October is the month of the pumpkins! Not only are they delicious, but also full of vitamins and valuable ingredients that are good for our health. That's why we've prepared a delicious pumpkin lasagna for you, which you can cook very easily!
- 800 g pumpkin, cut into 2 mm thick slices
- 1 bunch of sage, leaves plucked, 1/2 finely chopped
- 1/2 cup (125 g) ghee, melted, plus an additional 1/4 cup (60 g) ghee
- 1 leek, thinly sliced
- 4 cloves of garlic, finely grated
- 100 g each of kale and black cabbage, stems removed, leaves chopped up
- 270 g semi-dried tomatoes, drained, diced
- 500 g quark
- 2 eggs, lightly beaten
Mix the pumpkin slices with half of the whole sage leaves, 2 tablespoons of ghee and 2 teaspoons of salt flakes in a bowl and set aside.

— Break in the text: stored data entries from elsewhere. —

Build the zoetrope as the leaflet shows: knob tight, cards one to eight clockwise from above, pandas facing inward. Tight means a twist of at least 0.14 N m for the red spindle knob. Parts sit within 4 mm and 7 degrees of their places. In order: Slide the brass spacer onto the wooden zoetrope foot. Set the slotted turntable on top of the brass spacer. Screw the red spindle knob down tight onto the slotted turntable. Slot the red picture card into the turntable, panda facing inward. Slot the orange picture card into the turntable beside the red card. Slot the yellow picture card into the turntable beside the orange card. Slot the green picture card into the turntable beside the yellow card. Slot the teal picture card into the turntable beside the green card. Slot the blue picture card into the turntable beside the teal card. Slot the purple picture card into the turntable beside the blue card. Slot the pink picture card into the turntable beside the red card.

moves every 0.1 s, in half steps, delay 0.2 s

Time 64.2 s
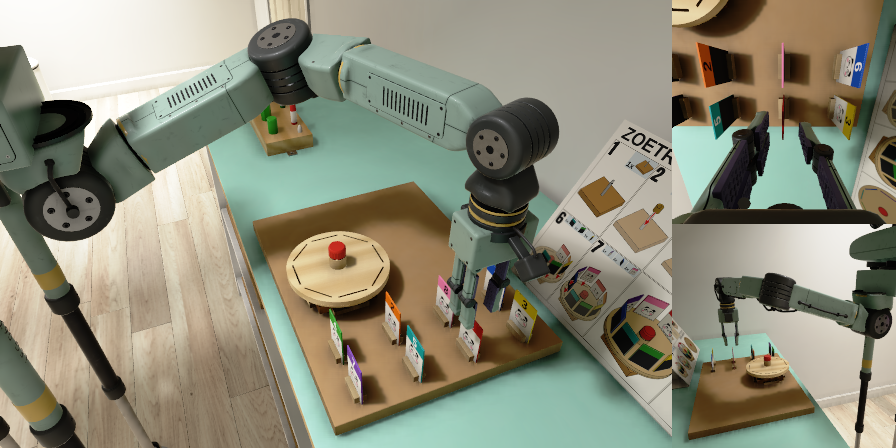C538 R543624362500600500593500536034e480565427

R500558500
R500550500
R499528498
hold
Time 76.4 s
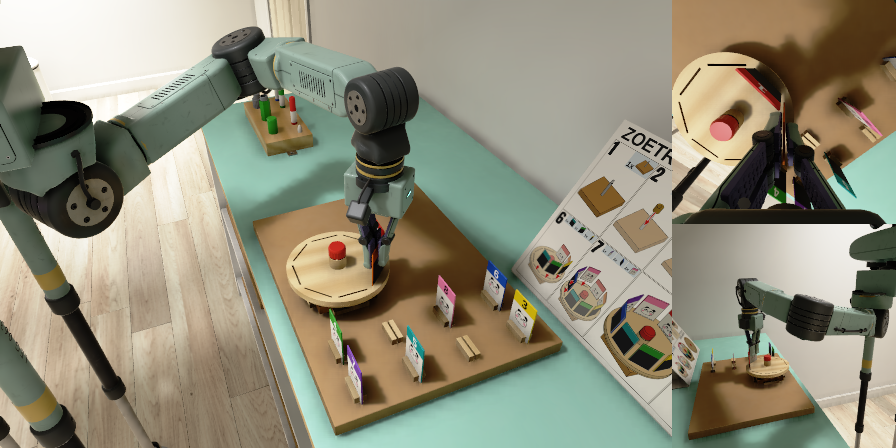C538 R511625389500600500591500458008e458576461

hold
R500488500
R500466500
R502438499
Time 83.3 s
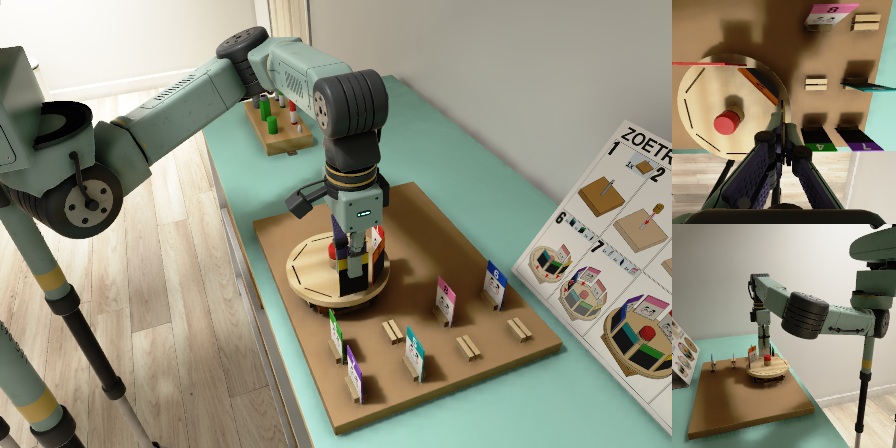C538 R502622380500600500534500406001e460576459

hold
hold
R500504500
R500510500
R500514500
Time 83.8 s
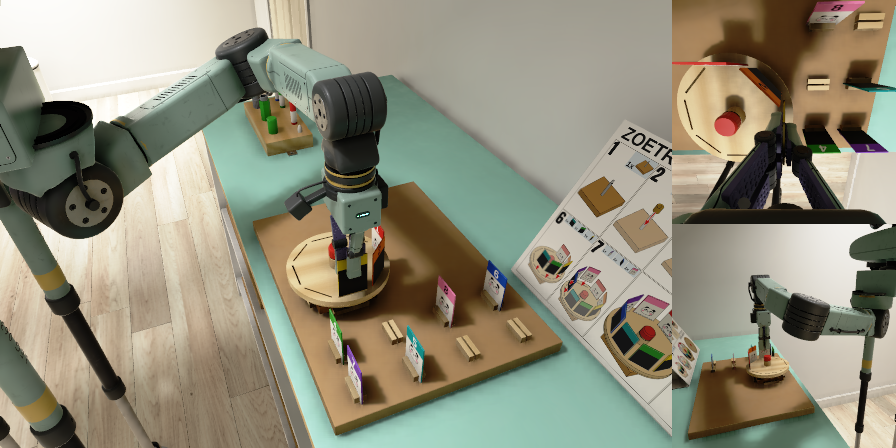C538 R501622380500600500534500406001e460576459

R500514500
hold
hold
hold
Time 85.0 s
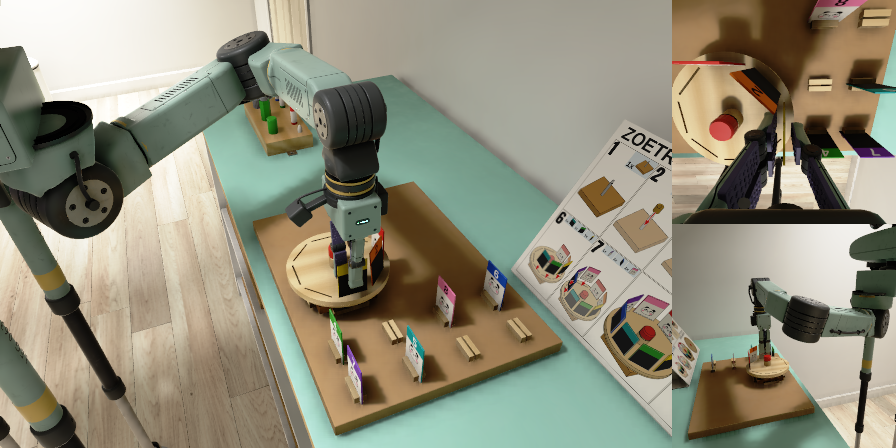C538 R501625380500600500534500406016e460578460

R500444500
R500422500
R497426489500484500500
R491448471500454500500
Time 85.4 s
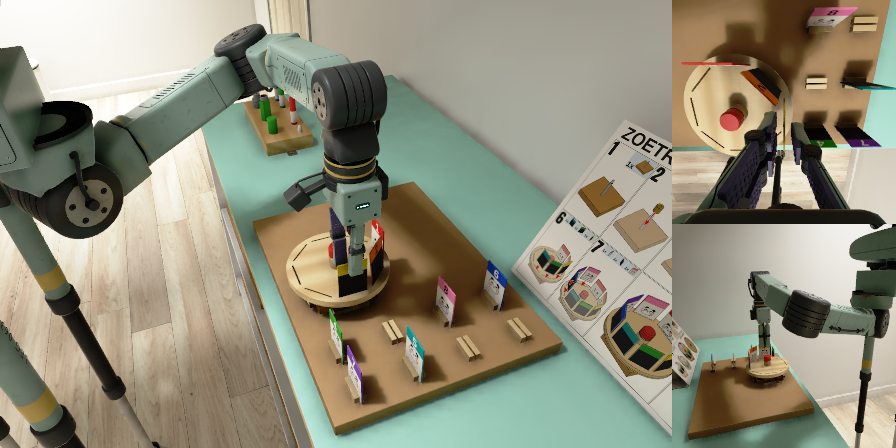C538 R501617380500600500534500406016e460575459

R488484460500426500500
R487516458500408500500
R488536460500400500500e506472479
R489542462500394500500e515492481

Mix the leek, garlic, 2 tablespoons ghee and 1/2 teaspoon salt flakes in a bowl and set aside.
Mix the kale, black cabbage, tomato and 1 teaspoon salt flakes in a bowl. Massage the leaves lightly to soften them, then set aside.
Mix the cottage cheese, eggs and chopped sage in a bowl.
Preheat the oven to 180 ° C. Grease a 2 l (8 cup) casserole dish.
For the lasagna, spread a third of the leek mixture on the bottom of the pan and cover with a layer of pumpkin mixture, followed by a third of the curd mixture. Cover with a third of the kale mixture, then another layer of the pumpkin mixture. Repeat this process two more times and finish with the remaining pumpkin mixture. Brush with the rest of the ghee.
Place a sheet of baking paper over the lasagna and wrap the tin in foil. Bake for 1 hour and 30 minutes until the lasagna is soft. Preheat the grill on high. Remove the foil and baking paper and place the lasagna back on the top rail of the oven. Grill for 5-6 minutes, checking regularly until the surface is crispy.
In the meantime, heat some ghee in a pan over high heat, then add the remaining sage leaves and cook for 90 seconds or until it shows through. Drain on paper towels until crispy. Sprinkle the lasagna with the crispy sage leaves and serve.